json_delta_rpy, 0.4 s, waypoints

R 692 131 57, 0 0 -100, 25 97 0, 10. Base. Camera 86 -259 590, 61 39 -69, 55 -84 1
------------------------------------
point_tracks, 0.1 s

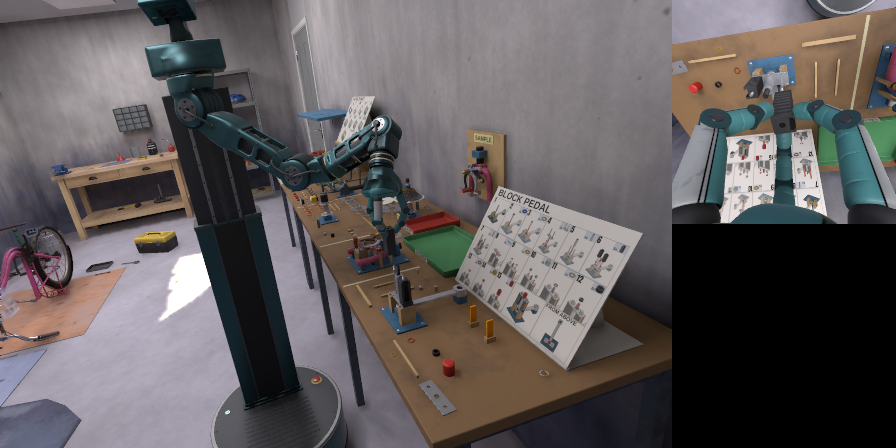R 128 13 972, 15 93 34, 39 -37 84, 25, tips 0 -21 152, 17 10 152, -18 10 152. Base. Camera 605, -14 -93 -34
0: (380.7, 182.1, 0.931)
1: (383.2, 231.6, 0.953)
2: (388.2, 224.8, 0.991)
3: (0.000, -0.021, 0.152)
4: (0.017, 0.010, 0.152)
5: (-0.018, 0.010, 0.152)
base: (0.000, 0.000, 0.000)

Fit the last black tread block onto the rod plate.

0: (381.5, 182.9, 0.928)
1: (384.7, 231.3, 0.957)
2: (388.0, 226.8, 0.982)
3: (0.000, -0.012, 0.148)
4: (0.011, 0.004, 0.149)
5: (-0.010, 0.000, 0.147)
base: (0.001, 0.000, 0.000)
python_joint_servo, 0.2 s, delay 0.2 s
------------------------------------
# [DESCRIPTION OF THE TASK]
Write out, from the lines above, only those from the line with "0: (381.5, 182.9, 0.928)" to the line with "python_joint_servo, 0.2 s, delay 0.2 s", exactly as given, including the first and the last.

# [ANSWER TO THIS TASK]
0: (381.5, 182.9, 0.928)
1: (384.7, 231.3, 0.957)
2: (388.0, 226.8, 0.982)
3: (0.000, -0.012, 0.148)
4: (0.011, 0.004, 0.149)
5: (-0.010, 0.000, 0.147)
base: (0.001, 0.000, 0.000)
python_joint_servo, 0.2 s, delay 0.2 s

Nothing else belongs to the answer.